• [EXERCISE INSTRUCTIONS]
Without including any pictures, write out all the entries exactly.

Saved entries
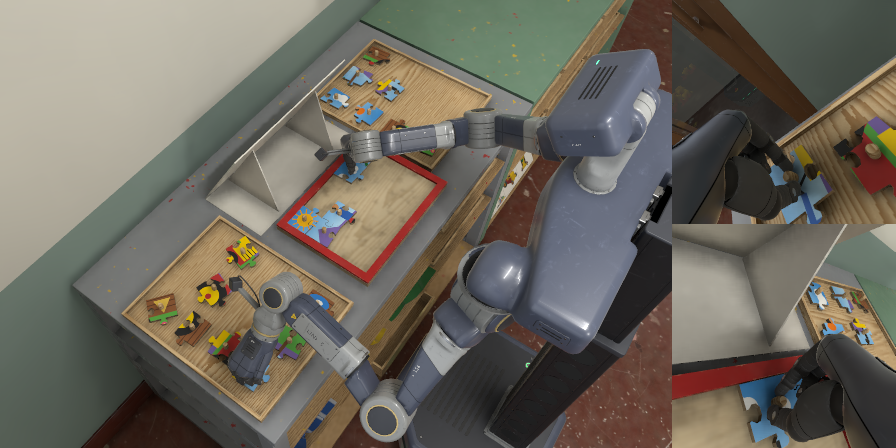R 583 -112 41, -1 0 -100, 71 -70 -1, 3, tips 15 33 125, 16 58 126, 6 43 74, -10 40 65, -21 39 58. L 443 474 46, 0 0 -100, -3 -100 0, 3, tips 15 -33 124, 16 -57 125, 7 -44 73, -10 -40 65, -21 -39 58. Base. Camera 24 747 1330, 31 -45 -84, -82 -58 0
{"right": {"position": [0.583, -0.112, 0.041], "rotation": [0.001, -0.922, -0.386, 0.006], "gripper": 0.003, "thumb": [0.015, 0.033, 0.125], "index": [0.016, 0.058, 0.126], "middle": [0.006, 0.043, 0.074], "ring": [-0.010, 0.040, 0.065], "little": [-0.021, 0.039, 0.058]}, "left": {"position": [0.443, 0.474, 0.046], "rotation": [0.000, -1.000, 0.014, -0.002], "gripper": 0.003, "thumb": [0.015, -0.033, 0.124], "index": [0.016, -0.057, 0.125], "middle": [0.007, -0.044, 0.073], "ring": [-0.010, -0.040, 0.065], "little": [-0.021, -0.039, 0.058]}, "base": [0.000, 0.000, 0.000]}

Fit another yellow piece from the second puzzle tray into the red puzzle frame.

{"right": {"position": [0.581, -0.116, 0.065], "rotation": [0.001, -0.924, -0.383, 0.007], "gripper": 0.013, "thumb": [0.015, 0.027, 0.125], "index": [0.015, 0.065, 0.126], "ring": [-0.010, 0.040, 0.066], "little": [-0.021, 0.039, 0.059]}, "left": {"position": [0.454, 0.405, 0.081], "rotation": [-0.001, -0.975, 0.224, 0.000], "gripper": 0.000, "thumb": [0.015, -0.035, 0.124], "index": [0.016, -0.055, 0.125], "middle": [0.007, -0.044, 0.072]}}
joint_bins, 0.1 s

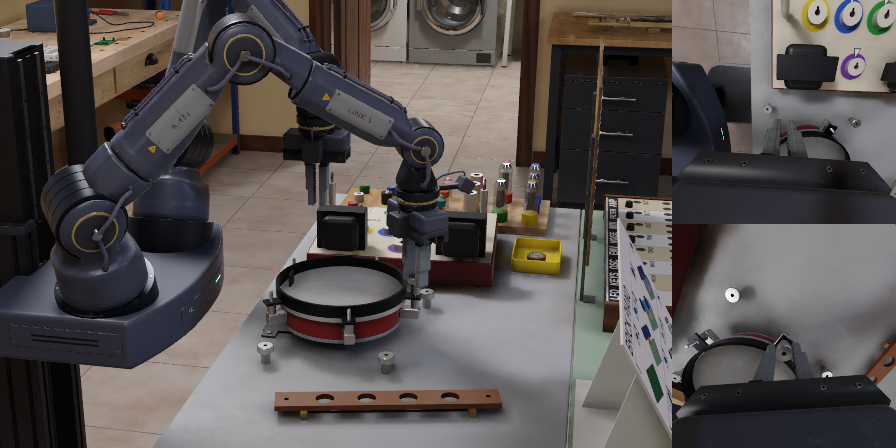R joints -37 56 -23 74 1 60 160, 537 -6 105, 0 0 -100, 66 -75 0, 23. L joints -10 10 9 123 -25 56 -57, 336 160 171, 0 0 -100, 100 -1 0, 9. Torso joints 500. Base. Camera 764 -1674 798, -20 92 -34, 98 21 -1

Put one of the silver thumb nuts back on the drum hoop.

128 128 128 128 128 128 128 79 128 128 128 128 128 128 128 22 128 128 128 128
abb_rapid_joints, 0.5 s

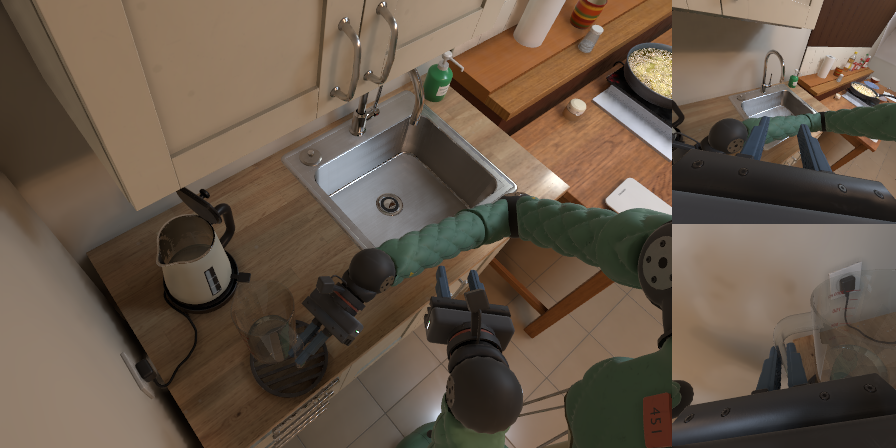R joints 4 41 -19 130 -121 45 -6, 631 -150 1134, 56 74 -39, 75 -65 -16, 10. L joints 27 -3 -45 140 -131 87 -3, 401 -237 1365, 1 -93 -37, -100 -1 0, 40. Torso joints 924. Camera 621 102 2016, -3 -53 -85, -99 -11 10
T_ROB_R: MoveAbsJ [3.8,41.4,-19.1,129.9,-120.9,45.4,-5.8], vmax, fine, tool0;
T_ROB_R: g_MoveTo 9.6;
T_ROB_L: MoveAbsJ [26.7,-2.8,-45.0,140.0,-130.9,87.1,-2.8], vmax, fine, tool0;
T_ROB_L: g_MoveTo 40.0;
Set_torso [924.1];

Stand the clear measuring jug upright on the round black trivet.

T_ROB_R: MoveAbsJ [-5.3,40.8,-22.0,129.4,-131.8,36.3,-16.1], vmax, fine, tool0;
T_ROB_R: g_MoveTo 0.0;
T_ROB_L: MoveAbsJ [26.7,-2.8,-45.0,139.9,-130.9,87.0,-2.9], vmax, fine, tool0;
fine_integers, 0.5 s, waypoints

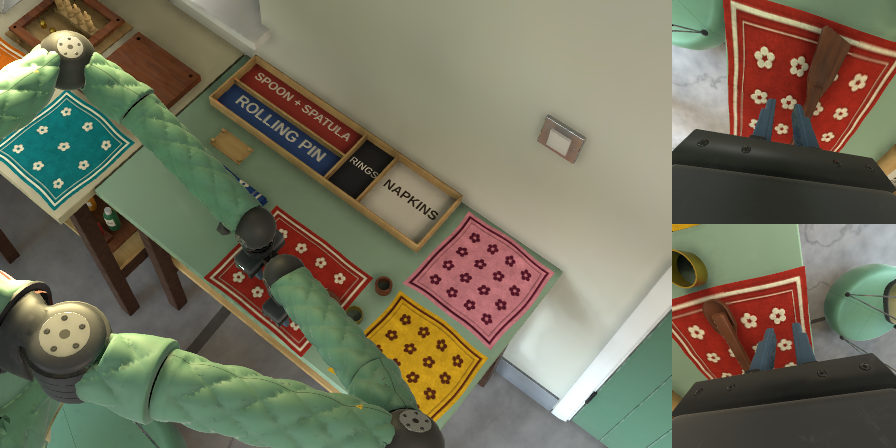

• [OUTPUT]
R 583 -112 41, -1 0 -100, 71 -70 -1, 3, tips 15 33 125, 16 58 126, 6 43 74, -10 40 65, -21 39 58. L 443 474 46, 0 0 -100, -3 -100 0, 3, tips 15 -33 124, 16 -57 125, 7 -44 73, -10 -40 65, -21 -39 58. Base. Camera 24 747 1330, 31 -45 -84, -82 -58 0
{"right": {"position": [0.583, -0.112, 0.041], "rotation": [0.001, -0.922, -0.386, 0.006], "gripper": 0.003, "thumb": [0.015, 0.033, 0.125], "index": [0.016, 0.058, 0.126], "middle": [0.006, 0.043, 0.074], "ring": [-0.010, 0.040, 0.065], "little": [-0.021, 0.039, 0.058]}, "left": {"position": [0.443, 0.474, 0.046], "rotation": [0.000, -1.000, 0.014, -0.002], "gripper": 0.003, "thumb": [0.015, -0.033, 0.124], "index": [0.016, -0.057, 0.125], "middle": [0.007, -0.044, 0.073], "ring": [-0.010, -0.040, 0.065], "little": [-0.021, -0.039, 0.058]}, "base": [0.000, 0.000, 0.000]}

Fit another yellow piece from the second puzzle tray into the red puzzle frame.

{"right": {"position": [0.581, -0.116, 0.065], "rotation": [0.001, -0.924, -0.383, 0.007], "gripper": 0.013, "thumb": [0.015, 0.027, 0.125], "index": [0.015, 0.065, 0.126], "ring": [-0.010, 0.040, 0.066], "little": [-0.021, 0.039, 0.059]}, "left": {"position": [0.454, 0.405, 0.081], "rotation": [-0.001, -0.975, 0.224, 0.000], "gripper": 0.000, "thumb": [0.015, -0.035, 0.124], "index": [0.016, -0.055, 0.125], "middle": [0.007, -0.044, 0.072]}}
joint_bins, 0.1 s

R joints -37 56 -23 74 1 60 160, 537 -6 105, 0 0 -100, 66 -75 0, 23. L joints -10 10 9 123 -25 56 -57, 336 160 171, 0 0 -100, 100 -1 0, 9. Torso joints 500. Base. Camera 764 -1674 798, -20 92 -34, 98 21 -1

Put one of the silver thumb nuts back on the drum hoop.

128 128 128 128 128 128 128 79 128 128 128 128 128 128 128 22 128 128 128 128
abb_rapid_joints, 0.5 s

R joints 4 41 -19 130 -121 45 -6, 631 -150 1134, 56 74 -39, 75 -65 -16, 10. L joints 27 -3 -45 140 -131 87 -3, 401 -237 1365, 1 -93 -37, -100 -1 0, 40. Torso joints 924. Camera 621 102 2016, -3 -53 -85, -99 -11 10
T_ROB_R: MoveAbsJ [3.8,41.4,-19.1,129.9,-120.9,45.4,-5.8], vmax, fine, tool0;
T_ROB_R: g_MoveTo 9.6;
T_ROB_L: MoveAbsJ [26.7,-2.8,-45.0,140.0,-130.9,87.1,-2.8], vmax, fine, tool0;
T_ROB_L: g_MoveTo 40.0;
Set_torso [924.1];

Stand the clear measuring jug upright on the round black trivet.

T_ROB_R: MoveAbsJ [-5.3,40.8,-22.0,129.4,-131.8,36.3,-16.1], vmax, fine, tool0;
T_ROB_R: g_MoveTo 0.0;
T_ROB_L: MoveAbsJ [26.7,-2.8,-45.0,139.9,-130.9,87.0,-2.9], vmax, fine, tool0;
fine_integers, 0.5 s, waypoints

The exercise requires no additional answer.